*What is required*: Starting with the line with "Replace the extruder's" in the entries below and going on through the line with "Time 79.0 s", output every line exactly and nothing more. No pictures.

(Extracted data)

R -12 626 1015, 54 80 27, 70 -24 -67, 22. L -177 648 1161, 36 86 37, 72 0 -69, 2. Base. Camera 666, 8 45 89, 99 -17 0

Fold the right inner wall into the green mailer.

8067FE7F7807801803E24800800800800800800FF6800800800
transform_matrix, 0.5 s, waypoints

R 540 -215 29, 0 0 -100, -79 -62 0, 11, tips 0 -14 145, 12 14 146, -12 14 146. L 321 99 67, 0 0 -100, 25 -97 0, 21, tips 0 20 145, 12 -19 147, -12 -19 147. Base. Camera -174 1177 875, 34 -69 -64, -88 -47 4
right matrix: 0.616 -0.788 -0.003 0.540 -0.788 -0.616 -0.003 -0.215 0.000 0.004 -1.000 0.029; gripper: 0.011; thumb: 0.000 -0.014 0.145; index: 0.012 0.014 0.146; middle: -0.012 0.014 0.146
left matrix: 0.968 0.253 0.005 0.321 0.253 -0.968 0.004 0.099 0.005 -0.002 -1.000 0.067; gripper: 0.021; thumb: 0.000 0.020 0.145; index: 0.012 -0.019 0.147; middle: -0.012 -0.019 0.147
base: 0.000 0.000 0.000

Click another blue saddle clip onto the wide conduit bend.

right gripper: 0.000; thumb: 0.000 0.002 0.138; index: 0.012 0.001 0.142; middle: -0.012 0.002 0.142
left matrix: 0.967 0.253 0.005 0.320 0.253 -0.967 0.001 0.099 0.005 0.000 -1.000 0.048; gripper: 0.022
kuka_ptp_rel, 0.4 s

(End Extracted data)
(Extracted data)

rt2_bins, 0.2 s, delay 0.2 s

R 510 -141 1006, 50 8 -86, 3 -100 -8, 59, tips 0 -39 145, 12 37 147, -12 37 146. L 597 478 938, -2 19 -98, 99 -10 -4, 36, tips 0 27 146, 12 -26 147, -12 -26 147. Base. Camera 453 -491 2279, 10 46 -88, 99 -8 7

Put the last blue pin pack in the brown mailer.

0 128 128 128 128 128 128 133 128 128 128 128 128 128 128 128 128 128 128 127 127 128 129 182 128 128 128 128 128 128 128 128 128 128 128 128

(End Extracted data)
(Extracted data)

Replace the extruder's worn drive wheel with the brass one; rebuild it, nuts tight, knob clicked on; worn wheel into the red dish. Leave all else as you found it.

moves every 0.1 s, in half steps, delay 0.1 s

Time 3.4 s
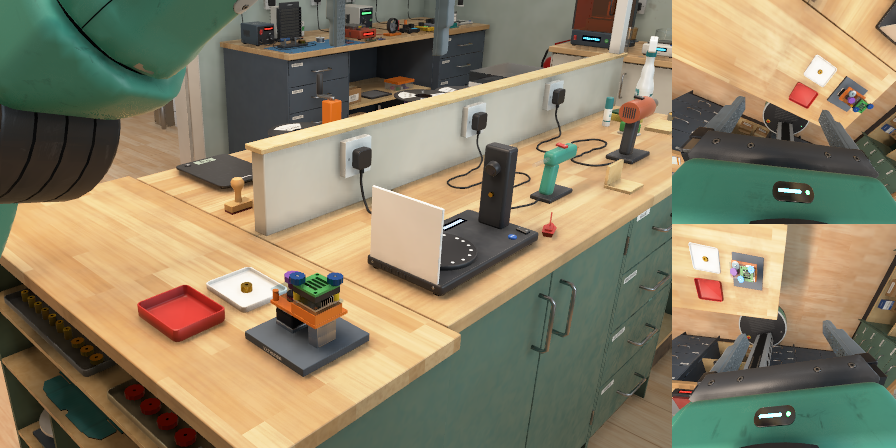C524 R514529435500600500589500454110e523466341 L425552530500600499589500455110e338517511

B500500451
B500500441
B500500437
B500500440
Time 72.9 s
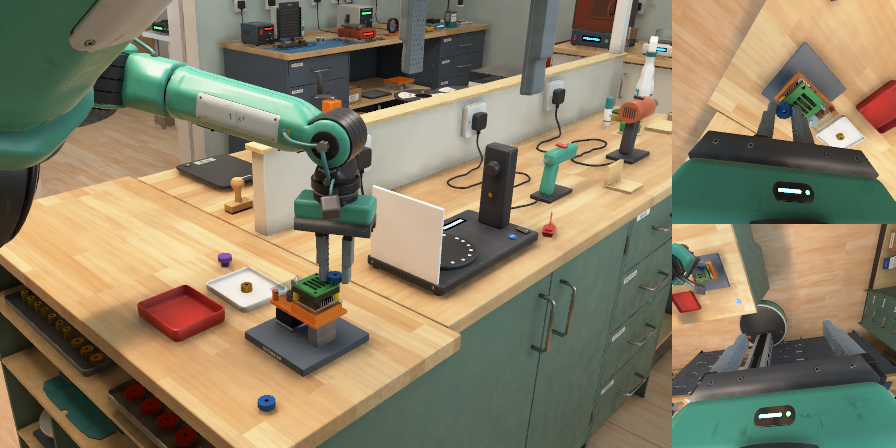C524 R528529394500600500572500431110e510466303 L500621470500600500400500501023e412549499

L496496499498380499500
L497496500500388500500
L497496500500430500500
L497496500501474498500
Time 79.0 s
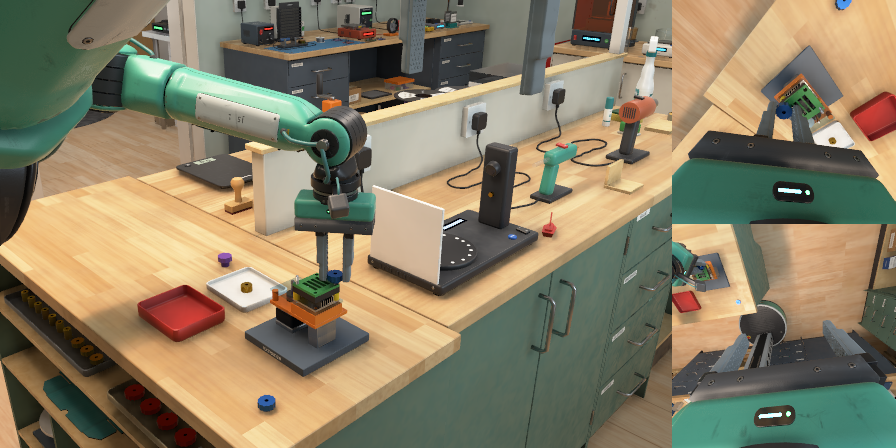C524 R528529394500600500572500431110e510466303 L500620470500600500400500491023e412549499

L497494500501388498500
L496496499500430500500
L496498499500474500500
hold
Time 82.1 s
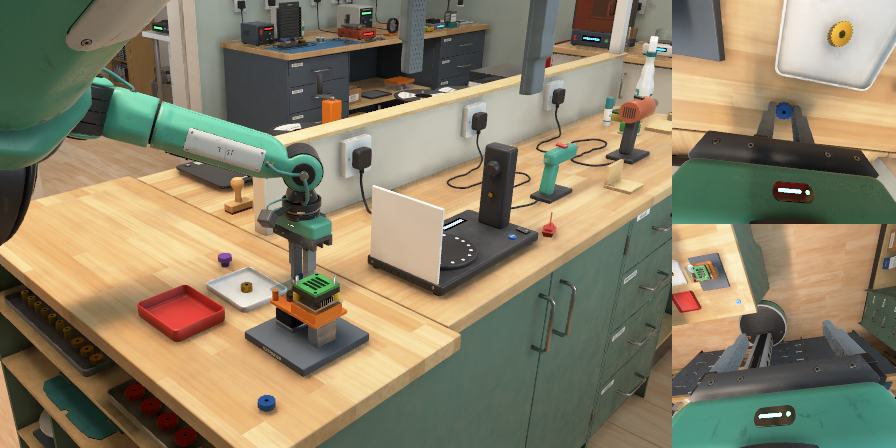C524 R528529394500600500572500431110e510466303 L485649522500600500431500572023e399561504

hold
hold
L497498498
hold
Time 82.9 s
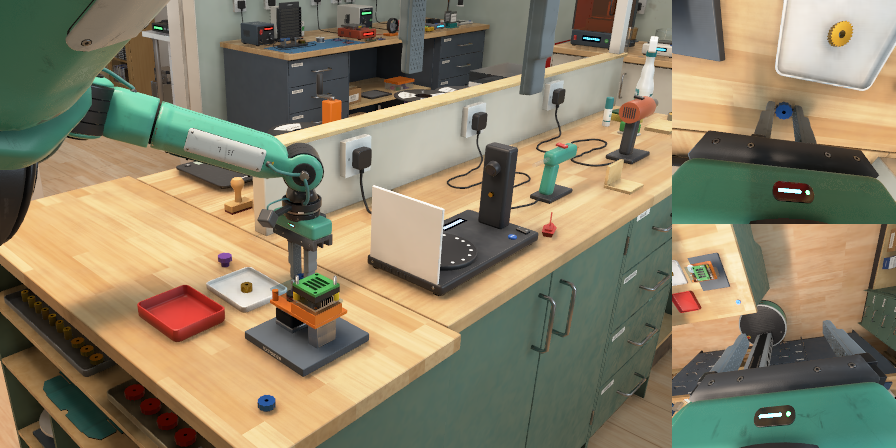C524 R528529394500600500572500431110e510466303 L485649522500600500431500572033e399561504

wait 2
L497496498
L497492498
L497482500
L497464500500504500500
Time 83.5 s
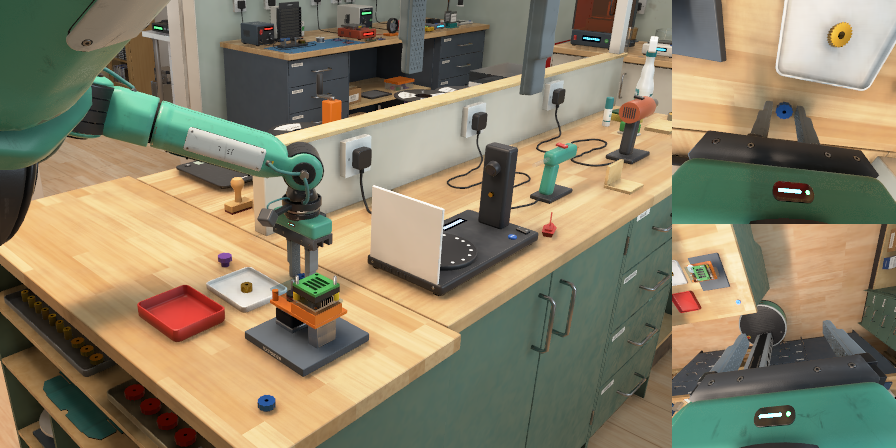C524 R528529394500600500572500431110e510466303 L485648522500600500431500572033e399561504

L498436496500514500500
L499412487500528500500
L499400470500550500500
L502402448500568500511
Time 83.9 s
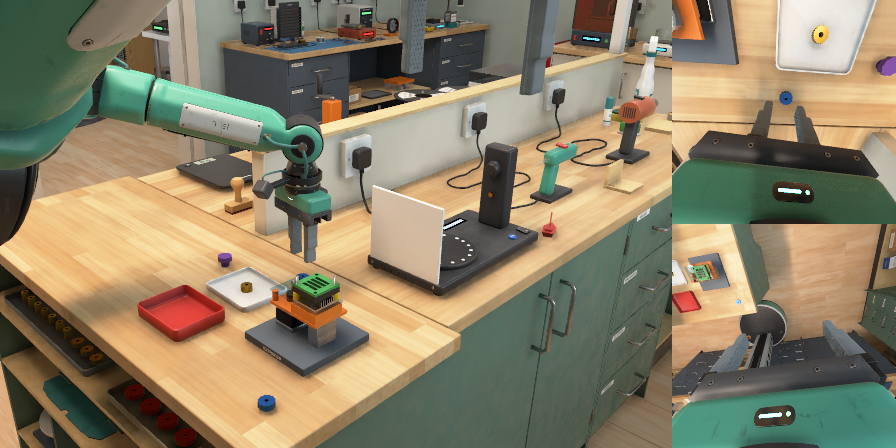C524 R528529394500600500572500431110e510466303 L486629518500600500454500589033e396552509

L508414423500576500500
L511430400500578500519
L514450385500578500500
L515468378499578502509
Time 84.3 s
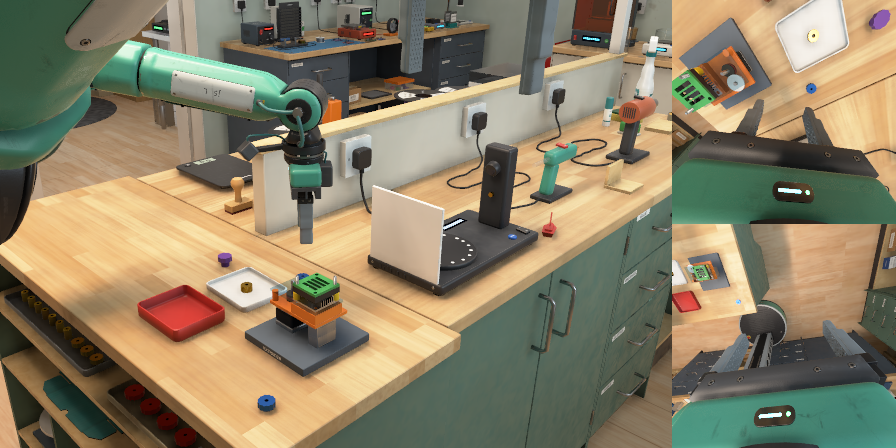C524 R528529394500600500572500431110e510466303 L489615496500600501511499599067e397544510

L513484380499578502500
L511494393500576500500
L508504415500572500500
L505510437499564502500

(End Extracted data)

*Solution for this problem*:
Replace the extruder's worn drive wheel with the brass one; rebuild it, nuts tight, knob clicked on; worn wheel into the red dish. Leave all else as you found it.

moves every 0.1 s, in half steps, delay 0.1 s

Time 3.4 s
C524 R514529435500600500589500454110e523466341 L425552530500600499589500455110e338517511

B500500451
B500500441
B500500437
B500500440
Time 72.9 s
C524 R528529394500600500572500431110e510466303 L500621470500600500400500501023e412549499

L496496499498380499500
L497496500500388500500
L497496500500430500500
L497496500501474498500
Time 79.0 s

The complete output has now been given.